Ooh. I love this kind of nuts-and-bolts question. Thank you, Dan!
This is, in fact, a rare instance in which I would suggest that a spec script should look somewhat different than a script that’s been written by the show’s actual writing staff. I bet you anything that Matt’s lines in produced scripts are written without any repeats or stumbles. But your task isn’t to supply words to an actor. Your task, as the writer of a spec, is to demonstrate that you can capture a character’s voice. That voice, in this case, involves false starts and backtracks.

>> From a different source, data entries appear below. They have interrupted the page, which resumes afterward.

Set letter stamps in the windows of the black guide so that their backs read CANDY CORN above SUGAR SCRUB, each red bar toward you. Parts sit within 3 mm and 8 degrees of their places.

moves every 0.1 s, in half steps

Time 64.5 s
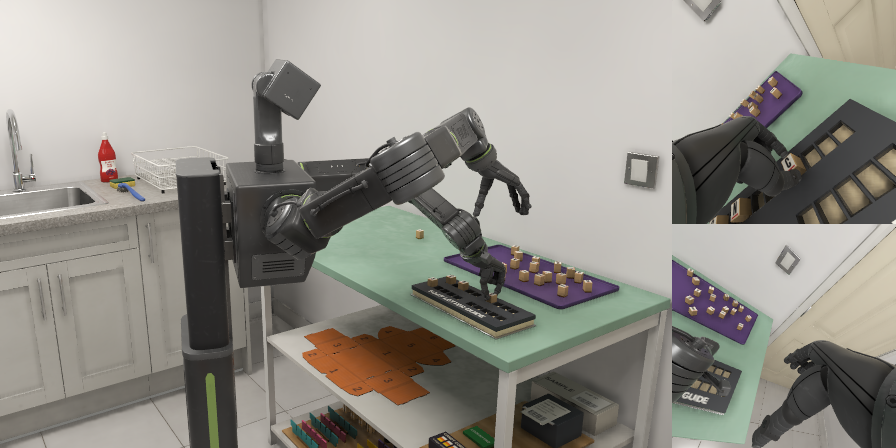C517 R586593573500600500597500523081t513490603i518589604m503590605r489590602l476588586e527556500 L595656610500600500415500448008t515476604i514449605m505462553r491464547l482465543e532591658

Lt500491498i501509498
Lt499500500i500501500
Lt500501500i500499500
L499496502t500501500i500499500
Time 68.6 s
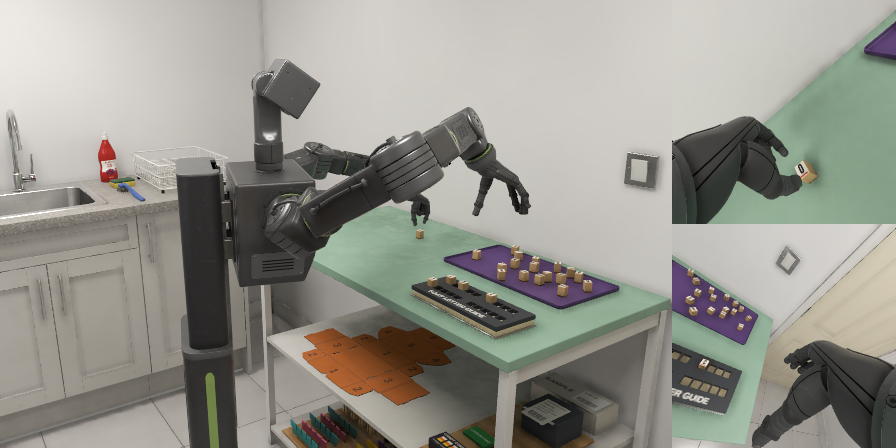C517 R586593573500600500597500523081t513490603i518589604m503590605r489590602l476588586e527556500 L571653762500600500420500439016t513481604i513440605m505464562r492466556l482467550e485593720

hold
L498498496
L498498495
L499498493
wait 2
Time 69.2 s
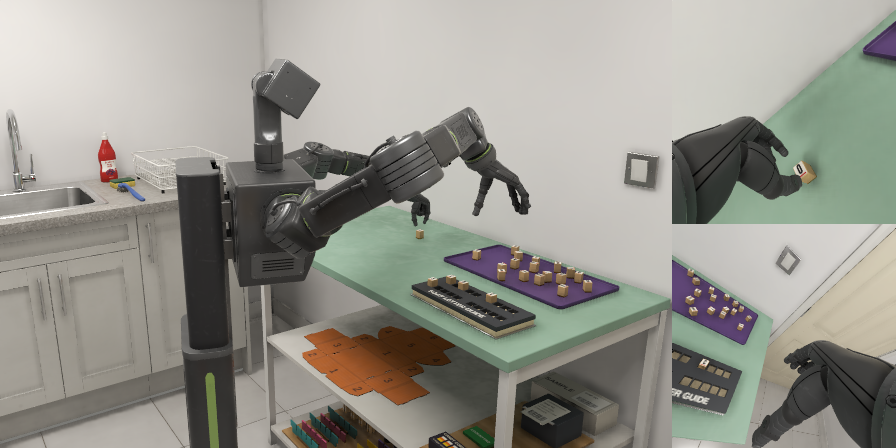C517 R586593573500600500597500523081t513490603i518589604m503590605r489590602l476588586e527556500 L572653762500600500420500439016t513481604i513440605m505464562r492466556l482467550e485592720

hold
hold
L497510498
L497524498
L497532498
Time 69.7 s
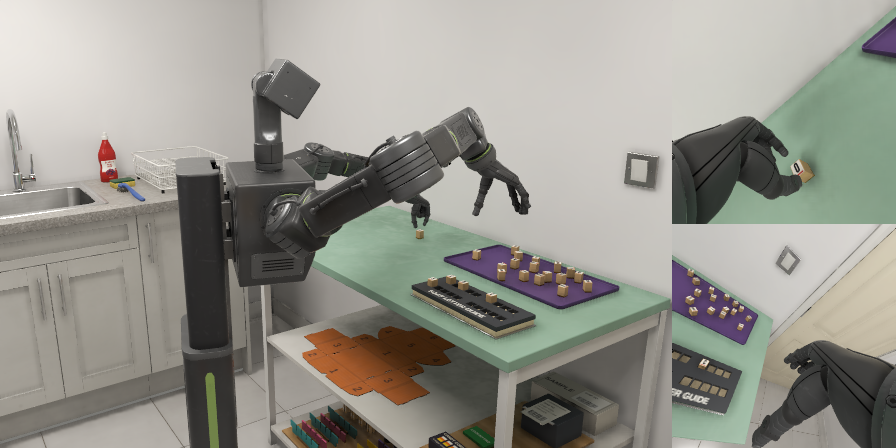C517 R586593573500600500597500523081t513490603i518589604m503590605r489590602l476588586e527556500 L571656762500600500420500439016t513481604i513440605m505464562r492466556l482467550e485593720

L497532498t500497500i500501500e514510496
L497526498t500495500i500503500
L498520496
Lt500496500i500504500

So I’d put ’em in, but lightly. If you put in as many of these as the actor does, I think it would get cumbersome and tiring to read. (And I probably wouldn’t write in literal stutters of this t-t-t-type.) But lay some verbal effects in lightly, here and there, especially when the character is stressed. If you want to call attention to it in a specific spot in the story, I wouldn’t do it with a parenthetical, but with a stage direction that calls attention to what you’re already doing with the dialogue. For example:
Matt’s nerves make his normal stumbling speech even more obvious, as he finally raises his eyes and looks at Julie:
MATT
I… I don’t– I don’t want you to go.And as to whether it makes a difference whether a stutter is habitual with a character or a one-time thing, absolutely! If a character is normally a smooth-talker, and you’ve got them stumbling, you’ve got even more free reign to write in the curlicues when they happen:
HOUSE
But– I mean– Wasn’t– Isn’t the patient… with… you?Using false starts and hesitations like this is a great way to convey emotion. Nervousness, agitation, gradually dawning awareness… you can get them across very elegantly this way. You’re really letting the reader use their imaginary ears to “hear” your script, which is the point of the exercise. If you relegate the hesitations to a parenthetical, you don’t get this effect at all.
Writing realistic speech of this kind is one of my favorite things. Give it a try and notice how your script starts to have a sound.
Lunch: veggie sandwich. How can avocados be vegetables? They’re so good.